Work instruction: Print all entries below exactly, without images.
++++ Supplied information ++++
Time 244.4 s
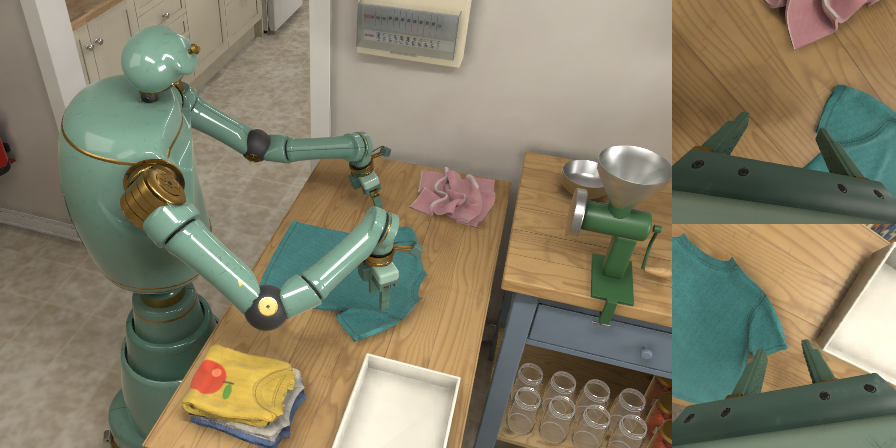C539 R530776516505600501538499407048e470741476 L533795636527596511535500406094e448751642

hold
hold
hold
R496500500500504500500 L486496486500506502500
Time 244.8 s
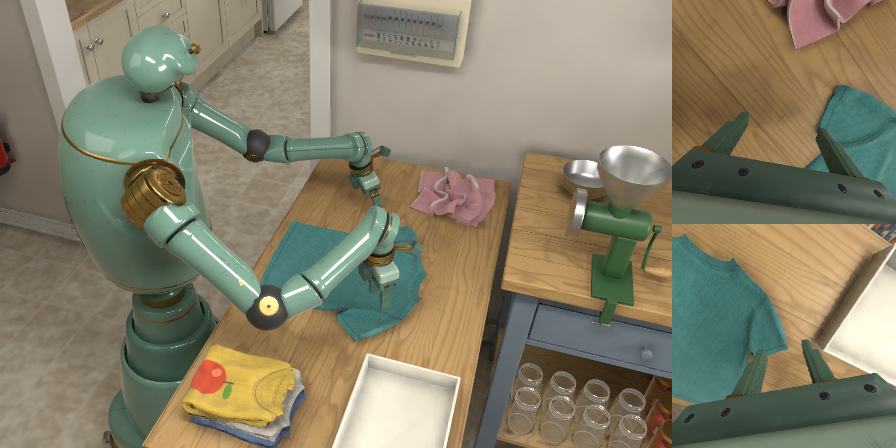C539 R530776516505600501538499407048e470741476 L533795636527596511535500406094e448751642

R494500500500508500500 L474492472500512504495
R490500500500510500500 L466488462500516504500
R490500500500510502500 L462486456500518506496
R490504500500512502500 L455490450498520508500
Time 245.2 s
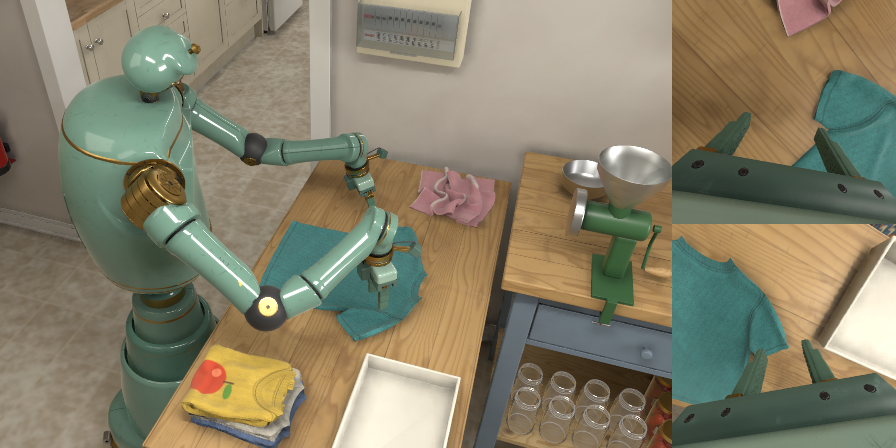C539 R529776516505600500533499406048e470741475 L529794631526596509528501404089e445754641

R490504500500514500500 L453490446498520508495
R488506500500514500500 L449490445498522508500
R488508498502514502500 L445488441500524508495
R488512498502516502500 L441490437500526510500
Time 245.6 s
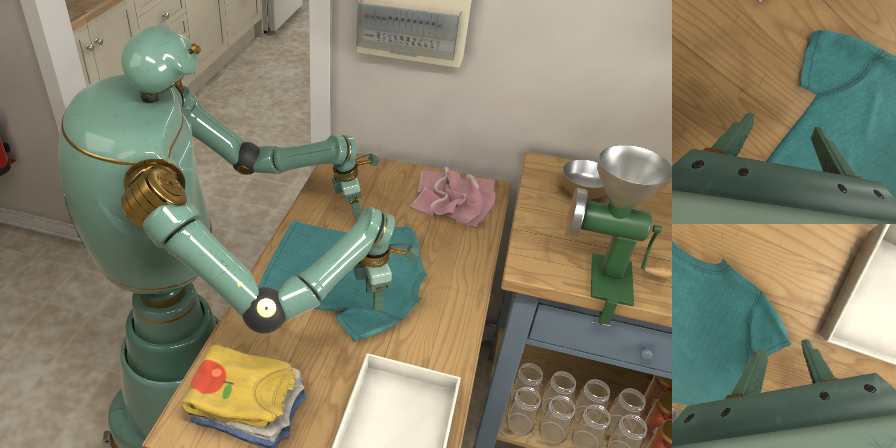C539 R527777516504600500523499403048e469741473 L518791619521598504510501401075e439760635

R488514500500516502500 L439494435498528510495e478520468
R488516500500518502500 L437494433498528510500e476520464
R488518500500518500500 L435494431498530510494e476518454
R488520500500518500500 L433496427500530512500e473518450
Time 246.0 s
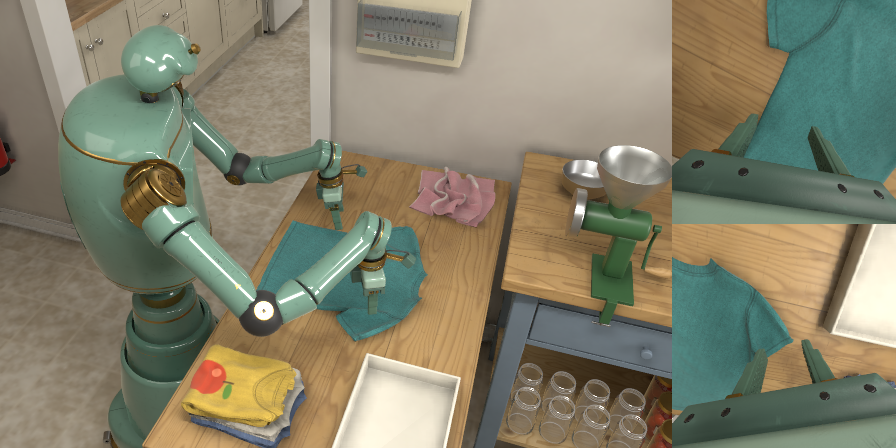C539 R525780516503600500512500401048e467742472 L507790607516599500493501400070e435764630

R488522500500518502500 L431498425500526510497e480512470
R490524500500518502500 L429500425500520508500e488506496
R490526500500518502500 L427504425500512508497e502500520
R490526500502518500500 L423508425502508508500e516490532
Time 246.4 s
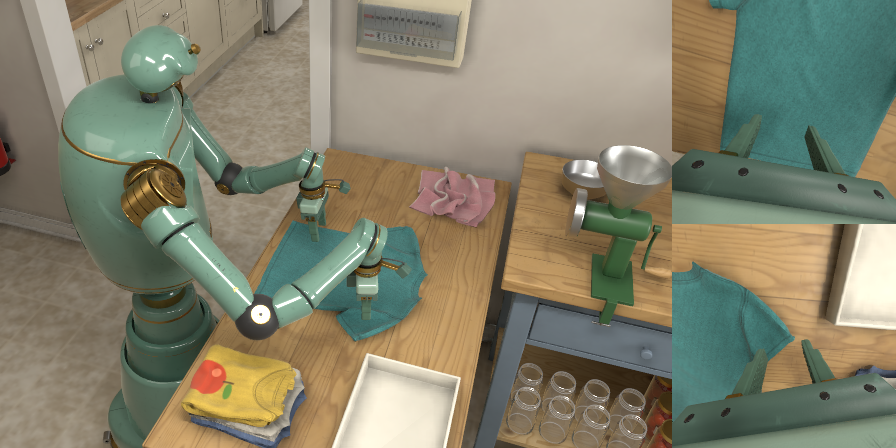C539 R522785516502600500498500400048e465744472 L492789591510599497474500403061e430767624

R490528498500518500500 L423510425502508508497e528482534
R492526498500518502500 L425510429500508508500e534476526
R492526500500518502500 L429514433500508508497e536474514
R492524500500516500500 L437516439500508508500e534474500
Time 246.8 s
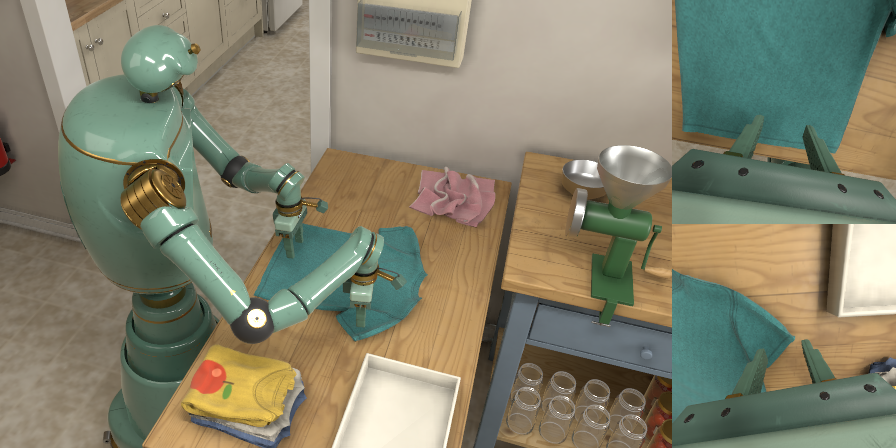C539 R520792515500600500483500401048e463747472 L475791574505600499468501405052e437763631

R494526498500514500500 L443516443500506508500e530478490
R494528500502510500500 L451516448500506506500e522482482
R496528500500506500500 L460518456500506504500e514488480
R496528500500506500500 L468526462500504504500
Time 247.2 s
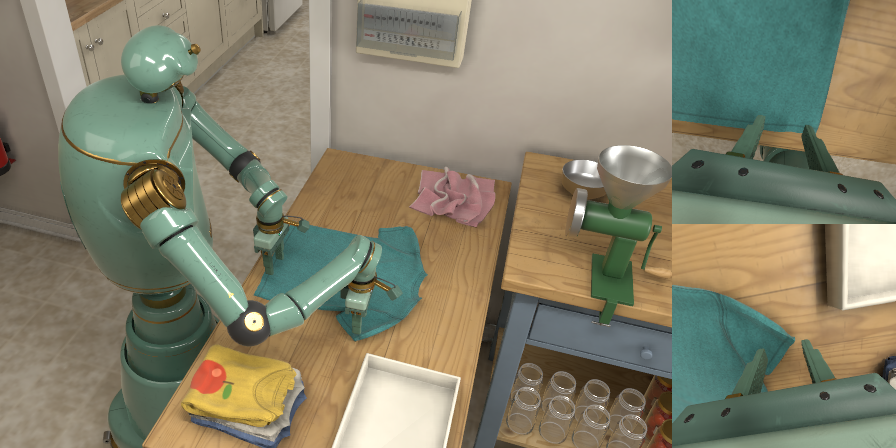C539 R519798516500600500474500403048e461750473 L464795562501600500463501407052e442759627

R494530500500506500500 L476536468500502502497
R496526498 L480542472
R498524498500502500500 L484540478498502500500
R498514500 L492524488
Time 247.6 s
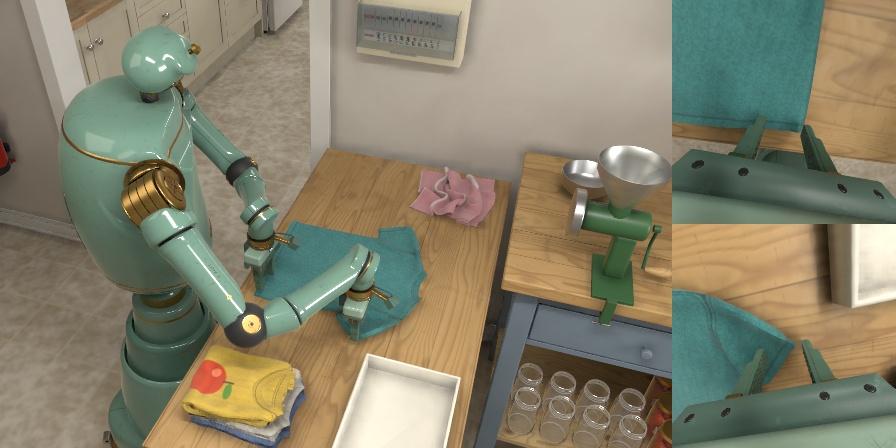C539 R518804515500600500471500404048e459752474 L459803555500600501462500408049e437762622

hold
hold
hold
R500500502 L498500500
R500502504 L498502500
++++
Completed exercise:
Time 244.4 s
C539 R530776516505600501538499407048e470741476 L533795636527596511535500406094e448751642

hold
hold
hold
R496500500500504500500 L486496486500506502500
Time 244.8 s
C539 R530776516505600501538499407048e470741476 L533795636527596511535500406094e448751642

R494500500500508500500 L474492472500512504495
R490500500500510500500 L466488462500516504500
R490500500500510502500 L462486456500518506496
R490504500500512502500 L455490450498520508500
Time 245.2 s
C539 R529776516505600500533499406048e470741475 L529794631526596509528501404089e445754641

R490504500500514500500 L453490446498520508495
R488506500500514500500 L449490445498522508500
R488508498502514502500 L445488441500524508495
R488512498502516502500 L441490437500526510500
Time 245.6 s
C539 R527777516504600500523499403048e469741473 L518791619521598504510501401075e439760635

R488514500500516502500 L439494435498528510495e478520468
R488516500500518502500 L437494433498528510500e476520464
R488518500500518500500 L435494431498530510494e476518454
R488520500500518500500 L433496427500530512500e473518450
Time 246.0 s
C539 R525780516503600500512500401048e467742472 L507790607516599500493501400070e435764630

R488522500500518502500 L431498425500526510497e480512470
R490524500500518502500 L429500425500520508500e488506496
R490526500500518502500 L427504425500512508497e502500520
R490526500502518500500 L423508425502508508500e516490532
Time 246.4 s
C539 R522785516502600500498500400048e465744472 L492789591510599497474500403061e430767624

R490528498500518500500 L423510425502508508497e528482534
R492526498500518502500 L425510429500508508500e534476526
R492526500500518502500 L429514433500508508497e536474514
R492524500500516500500 L437516439500508508500e534474500
Time 246.8 s
C539 R520792515500600500483500401048e463747472 L475791574505600499468501405052e437763631

R494526498500514500500 L443516443500506508500e530478490
R494528500502510500500 L451516448500506506500e522482482
R496528500500506500500 L460518456500506504500e514488480
R496528500500506500500 L468526462500504504500
Time 247.2 s
C539 R519798516500600500474500403048e461750473 L464795562501600500463501407052e442759627

R494530500500506500500 L476536468500502502497
R496526498 L480542472
R498524498500502500500 L484540478498502500500
R498514500 L492524488
Time 247.6 s
C539 R518804515500600500471500404048e459752474 L459803555500600501462500408049e437762622

hold
hold
hold
R500500502 L498500500
R500502504 L498502500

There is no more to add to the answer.